Doch wie wird solch ein Gewebeimplantat überhaupt hergestellt? Zunächst wird den Studienteilnehmenden ein winziges Stückchen Knorpelgewebe aus der Nasenscheidewand entnommen. Die Knorpelzellen aus der Nase sind denen des Knies sehr ähnlich. Sie sind mechanisch belastbar und lassen sich gut im Labor vermehren. Nach der Entnahme wird das Knorpelgewebe unter strengsten aseptischen Bedingungen im Reinraum aufbereitet. Die Zellen werden isoliert und kultiviert und schließlich auf eine 4 x 5 cm große Trägerstruktur gegeben. Dort wandern die Zellen in die als Medizinprodukt zugelassene Kollagenmembran ein und bauen ihre eigene Knorpelmatrix. Nach vier Wochen ist das Implantat namens N-TEC für nasal chondrocyte-based tissue-engineered cartilage einsatzbereit. 

Echte Chance für Volkskrankheit Arthrose 

„In der BIO-CHIP-Studie hatten wir auch ein weniger zeitaufwändiges Verfahren untersucht, bei dem die Zellen nur zwei Tage auf der Matrix waren. Die Qualität war gut, doch die länger gereifte Matrix war stabiler und wurde auch vom Operateur bevorzugt, der das neue Gewebe aus körpereigenen Zellen auf die defekte Stelle im Knorpel legt und mit dem unversehrten Knorpelgewebe vernäht“, berichtet Oliver Pullig. Neu sei, dass für die Kultivierung der Zellen kein körpereigenes Blut mehr benötigt wird und statt einer Matrix zwei hergestellt werden können. Somit ließen sich auch große Flächen an Knorpeldefekten therapieren. 

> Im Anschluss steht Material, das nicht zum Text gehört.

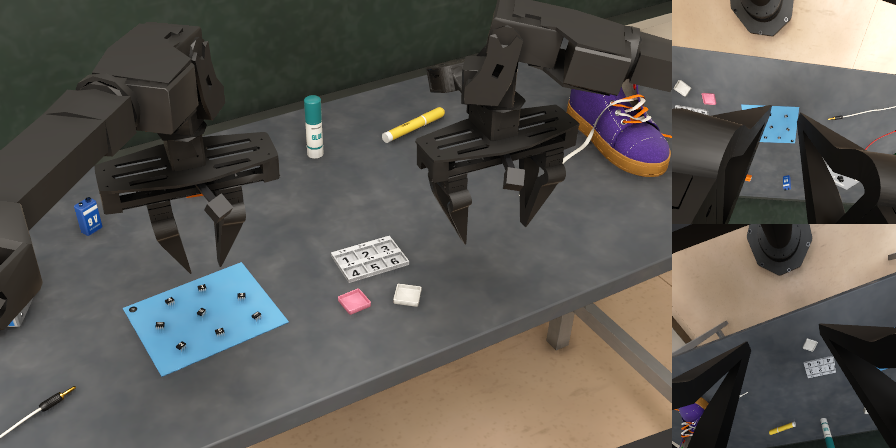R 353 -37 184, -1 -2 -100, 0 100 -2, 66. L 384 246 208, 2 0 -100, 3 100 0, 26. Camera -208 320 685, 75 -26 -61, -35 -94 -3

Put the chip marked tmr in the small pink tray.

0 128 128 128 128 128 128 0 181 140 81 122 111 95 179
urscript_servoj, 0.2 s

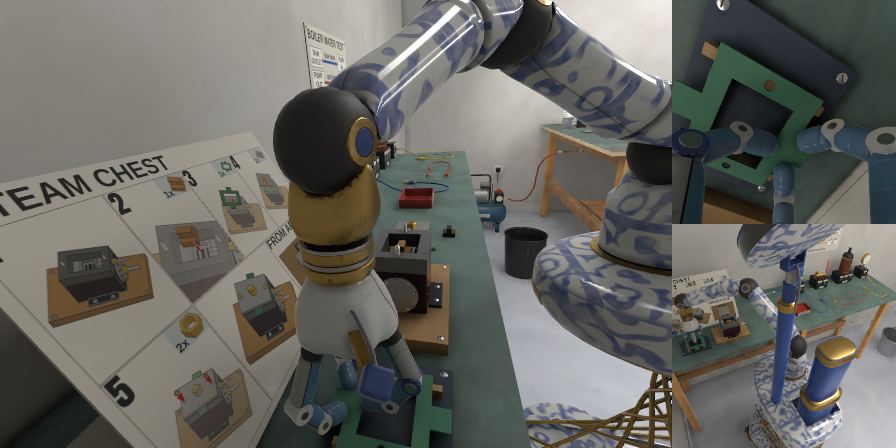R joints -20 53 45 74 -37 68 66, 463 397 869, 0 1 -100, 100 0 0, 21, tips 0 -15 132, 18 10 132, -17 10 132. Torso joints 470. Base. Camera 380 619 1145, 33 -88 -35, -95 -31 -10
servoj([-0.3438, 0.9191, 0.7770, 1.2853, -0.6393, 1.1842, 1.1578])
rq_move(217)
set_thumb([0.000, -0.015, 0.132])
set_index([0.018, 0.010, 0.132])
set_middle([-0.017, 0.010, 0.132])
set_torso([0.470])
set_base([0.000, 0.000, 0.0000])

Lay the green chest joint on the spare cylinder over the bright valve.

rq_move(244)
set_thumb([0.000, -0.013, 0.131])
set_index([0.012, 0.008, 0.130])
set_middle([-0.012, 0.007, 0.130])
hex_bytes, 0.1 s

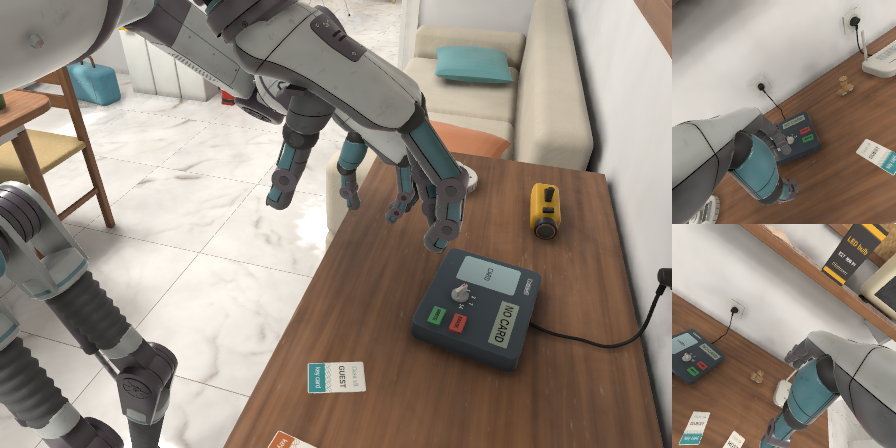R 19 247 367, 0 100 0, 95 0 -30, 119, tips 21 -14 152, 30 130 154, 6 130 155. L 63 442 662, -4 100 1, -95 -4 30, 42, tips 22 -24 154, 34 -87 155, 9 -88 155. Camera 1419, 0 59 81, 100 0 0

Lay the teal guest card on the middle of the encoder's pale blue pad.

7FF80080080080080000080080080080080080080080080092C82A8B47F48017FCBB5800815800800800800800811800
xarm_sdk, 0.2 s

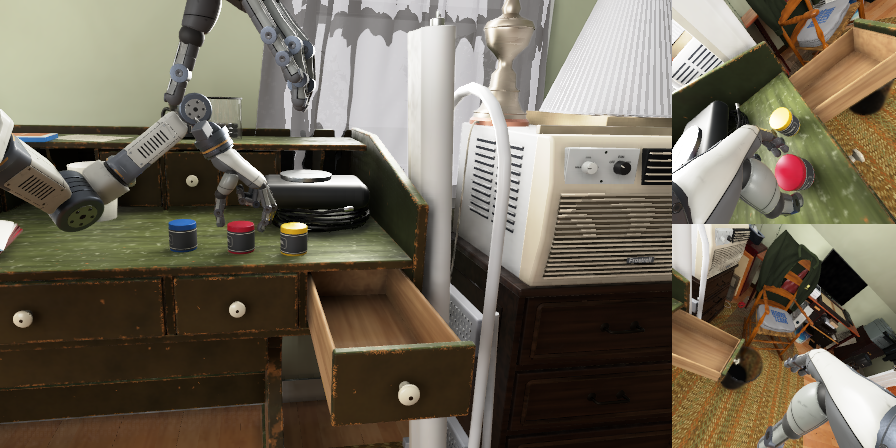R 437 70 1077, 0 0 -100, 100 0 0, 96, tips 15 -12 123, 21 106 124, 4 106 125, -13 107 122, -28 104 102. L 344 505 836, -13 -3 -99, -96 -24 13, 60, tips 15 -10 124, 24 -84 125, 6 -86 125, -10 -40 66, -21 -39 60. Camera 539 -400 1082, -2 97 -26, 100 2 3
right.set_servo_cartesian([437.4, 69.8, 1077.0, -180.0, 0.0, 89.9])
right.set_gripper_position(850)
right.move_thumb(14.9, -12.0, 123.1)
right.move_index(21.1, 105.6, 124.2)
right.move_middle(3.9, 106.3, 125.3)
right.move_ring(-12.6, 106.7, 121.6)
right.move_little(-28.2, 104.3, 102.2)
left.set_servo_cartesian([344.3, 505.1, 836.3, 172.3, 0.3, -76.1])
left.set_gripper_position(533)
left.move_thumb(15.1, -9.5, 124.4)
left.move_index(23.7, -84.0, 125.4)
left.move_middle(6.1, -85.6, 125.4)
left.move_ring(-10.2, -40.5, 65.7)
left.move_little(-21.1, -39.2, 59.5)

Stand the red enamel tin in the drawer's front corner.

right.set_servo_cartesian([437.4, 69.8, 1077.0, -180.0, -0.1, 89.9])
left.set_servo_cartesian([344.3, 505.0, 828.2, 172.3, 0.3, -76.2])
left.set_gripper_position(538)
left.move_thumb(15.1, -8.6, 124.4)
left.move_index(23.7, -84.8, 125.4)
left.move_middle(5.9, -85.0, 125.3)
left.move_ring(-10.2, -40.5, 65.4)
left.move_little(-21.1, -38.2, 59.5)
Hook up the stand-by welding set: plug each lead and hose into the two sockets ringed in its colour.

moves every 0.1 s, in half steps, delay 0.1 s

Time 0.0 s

Sollten sich die Implantate als echte Alternative zur Prothese erweisen, würden sie Pullig zufolge die Behandlung von Knorpeldegenerationen geradezu revolutionieren. Bislang beschränken sich die therapeutischen Ansätze auf Schmerzbehandlung oder künstlichen Gelenkersatz. Dabei sind weltweit mehr als 500 Millionen Mensch von der schmerzhaften und mit Behinderungen einhergehenden Arthrose im Kniegelenk betroffen. Und die Volkskrankheit Arthrose nimmt aufgrund des vermehrten Übergewichts und der steigenden Lebenserwartung stetig zu.